The Verge recently posted an article by reporter Mia Sato on how the internet has ‘reshaped itself around Google’s search algorithms’. The article examines the effect that SEO is having on the user experience of Google, and how things might look in the future if current trends continue.

Sato starts by giving an example of using Google to answer a question she was curious about: are divorce papers public record in New York?

I did a quick Google search to find out.

The search results page was filled with my question’s exact words, repeated across site after site — websites for law firms, posts on forums, ads for creepy lookup tools — but the answer to my actual question was harder to find. At the top of the results page on my phone, Google offered two featured snippets of information quoting different websites. The first one: “Divorce records are not public in New York due to the sensitive nature of many divorce proceedings.” The second: “Due to the state’s underlying legislation regarding family law cases, each divorce is a matter of public record.”

Google bolded both snippets, but it wasn’t clear to me how they squared. I clicked on both.

This led Sato to discover an ecosystem she was previously unfamiliar with: law firms churning out articles with the goal of increasing their chances of being discovered on Google by users searching for legal services. The blogs were full of keywords, and existed for the primary purpose of search engine optimisation. But who is writing these myriad articles? Sato spoke to a self-employed content creator who works in this realm:

Many of these blog posts are written by people like E., a self-employed content writer who juggles law firm clients that want Google-friendly content. E. does not have a legal background; they’re just a competent writer who can turn in clean copy. They trawl health department records, looking for nursing homes that get citations for neglect or other infractions. Then E. writes a blog post about it for a firm, making sure to include the name of the offender and the wrongdoing — keywords for which concerned patients or families will likely be searching. (E. requested anonymity so as to not jeopardize their employment.)

E’s name does not appear on the articles that are published by their clients, but Google users come across their content – and content by similar content writers – all the time. Organisations use SEO to increase their visibility online, and hopefully win more business. And Google is so all-encompassing that we are even seeing SEO efforts in real life. Sato gives the example of brick-and-mortar businesses ‘picking funny names like “Thai Food Near Me” to try to game Google’s local search algorithm’.

The relentless optimizing of pages, words, paragraphs, photos, and hundreds of other variables has led to a wasteland of capital-C Content that is competing for increasingly dwindling Google Search real estate as generative AI rears its head. You’ve seen it before: the awkward subheadings and text that repeats the same phrases a dozen times, the articles that say nothing but which are sprayed with links that in turn direct you to other meaningless pages.

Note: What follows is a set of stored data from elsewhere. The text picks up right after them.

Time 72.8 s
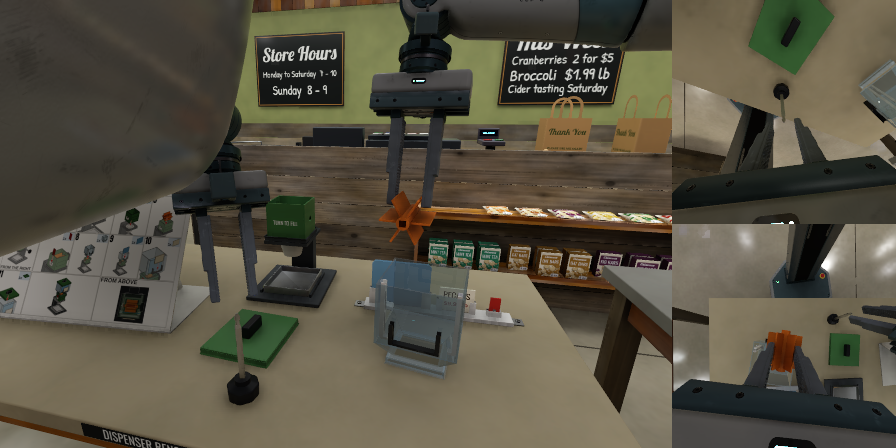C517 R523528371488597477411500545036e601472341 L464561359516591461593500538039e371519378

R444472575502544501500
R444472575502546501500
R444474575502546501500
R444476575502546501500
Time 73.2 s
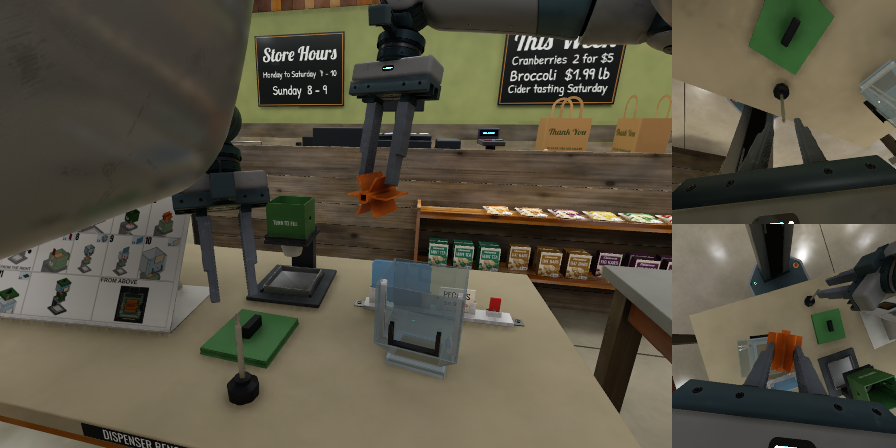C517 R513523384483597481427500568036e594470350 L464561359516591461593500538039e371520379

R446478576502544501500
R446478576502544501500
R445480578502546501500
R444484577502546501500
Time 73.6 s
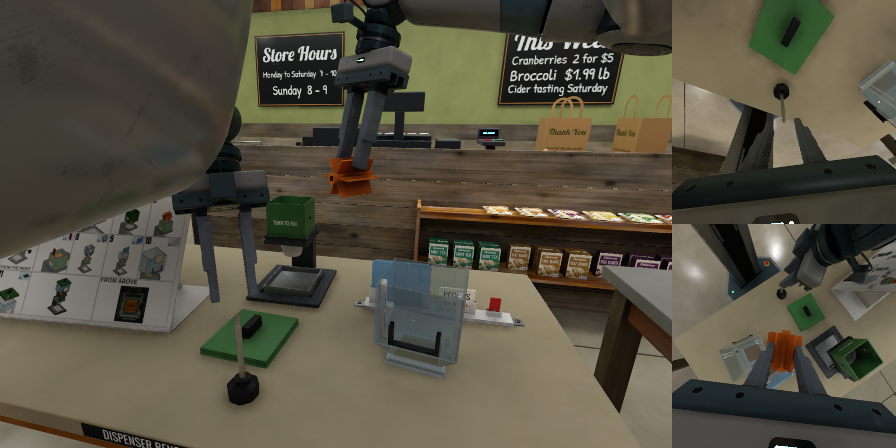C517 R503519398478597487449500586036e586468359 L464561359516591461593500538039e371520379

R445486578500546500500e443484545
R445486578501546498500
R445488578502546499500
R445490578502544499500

Much of the information we find on the web — and much of what’s produced for the web in the first place — is designed to get Google’s attention.

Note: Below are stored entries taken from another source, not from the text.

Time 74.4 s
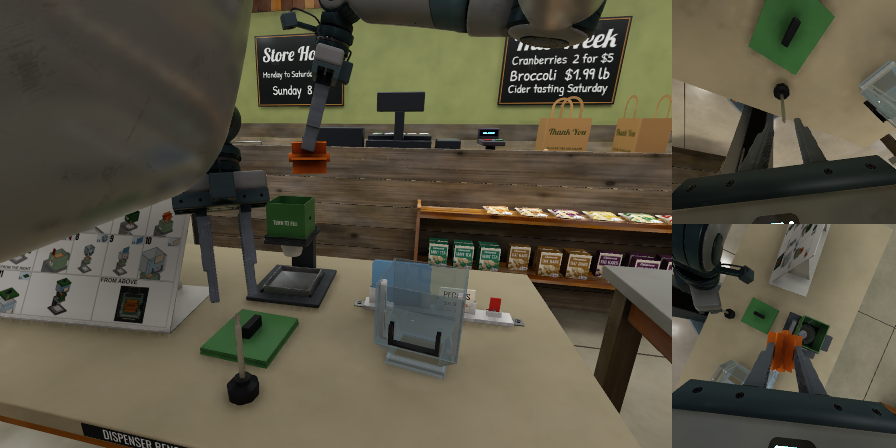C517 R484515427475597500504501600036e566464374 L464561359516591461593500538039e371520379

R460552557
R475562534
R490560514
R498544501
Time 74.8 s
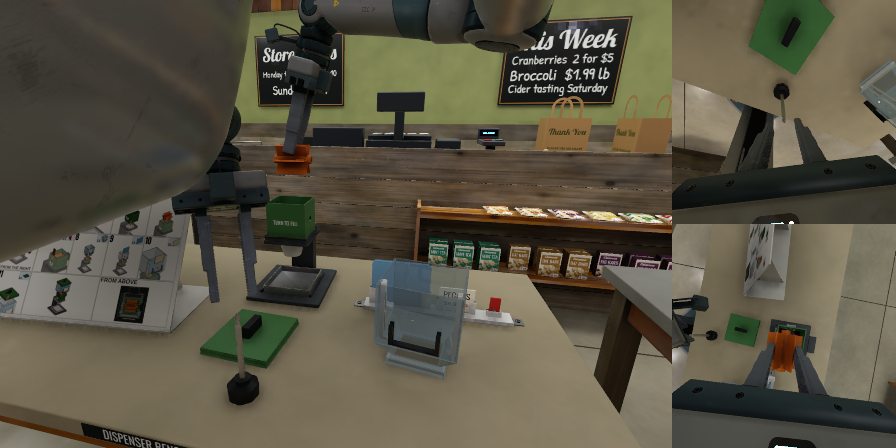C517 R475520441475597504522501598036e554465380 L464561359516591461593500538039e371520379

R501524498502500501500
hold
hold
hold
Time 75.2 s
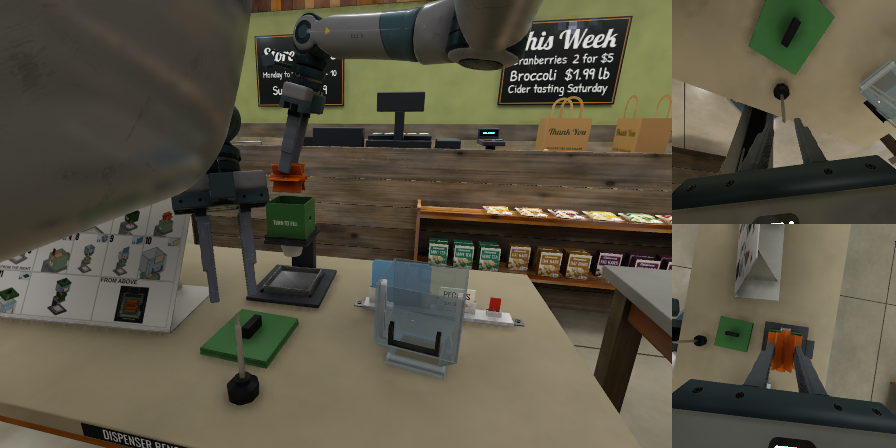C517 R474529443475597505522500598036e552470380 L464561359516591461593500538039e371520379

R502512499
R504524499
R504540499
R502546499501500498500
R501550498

In some sense, content writers might see humans as a secondary audience – they are writing primarily for Google itself. Social media is full of advice on how you can ‘hack the algorithm’ and increase your engagement, but Google is outside of this and that makes it more difficult to crack. The average user doesn’t have an understanding of how Google works, and why it ranks one website above another.

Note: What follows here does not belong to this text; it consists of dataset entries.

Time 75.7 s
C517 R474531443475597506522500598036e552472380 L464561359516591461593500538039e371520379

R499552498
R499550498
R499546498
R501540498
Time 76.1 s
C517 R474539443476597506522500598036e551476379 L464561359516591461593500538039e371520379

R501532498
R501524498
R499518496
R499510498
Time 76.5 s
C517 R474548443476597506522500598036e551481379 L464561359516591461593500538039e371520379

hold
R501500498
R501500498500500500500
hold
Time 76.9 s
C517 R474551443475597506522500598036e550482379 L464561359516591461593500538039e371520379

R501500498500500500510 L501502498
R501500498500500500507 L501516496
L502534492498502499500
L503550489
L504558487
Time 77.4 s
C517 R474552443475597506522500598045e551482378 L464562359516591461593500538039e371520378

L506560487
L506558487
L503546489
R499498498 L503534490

Bit by bit, the internet has been remade in Google’s image. And it’s humans — not machines — who have to deal with the consequences.

1. Site performance and accessibility

Sato writes that there’s a disconnect between Google’s public messaging, and the realities of how the search engine works.

Publicly, Google representatives like search liaison Danny Sullivan give a simple, almost quaint answer to business owners who want help: you just need to make great content for people, not Google’s robots.

At the same time, Google’s “SEO Starter Guide” is nearly 9,000 words long with dozens of links to additional material. There are several SEO industry publications, plus an untold number of scrappy blogs, marketing firms, and self-proclaimed SEO gurus promising to demystify Google’s black box algorithm.

She goes on to say that it feels as though the guidelines are there to protect Google’s reputation, rather than help users get search traffic. However, optimising a page for Google does come with some objective positives: fast loading sites, and alt text to make the internet more accessible. Google’s Core Web Vitals, which we’ve written about before, help to suppress sites intrusive ads or slow-loading ads that negatively impact user experience.

A side of effect of these guidelines is homogeneity: 

Valerie Stimac Bailey, a professional blogger of a decade, remembers in 2021 when Google began using a new metric to rank sites, called “page experience,” that emphasized giving readers a “delightful” web to browse. Passing Google’s Core Web Vitals tests became all the more important — Google would look at load times, interactivity, and whether visual elements would move around unexpectedly. 

Bloggers like Stimac Bailey, along with an untold number of other site operators and web companies, saw the writing on the wall: Google might not like your old site, with its giant logos and custom fonts, or the ads that cause text to jump around. Companies like Mediavine, a popular ad-management company, released web design frameworks optimized for this new Google metric and Stimac Bailey, like many others, switched and redesigned her site. But she found the new theme “sterile,” she tells me, and it lacked customization options. It didn’t feel like part of her brand.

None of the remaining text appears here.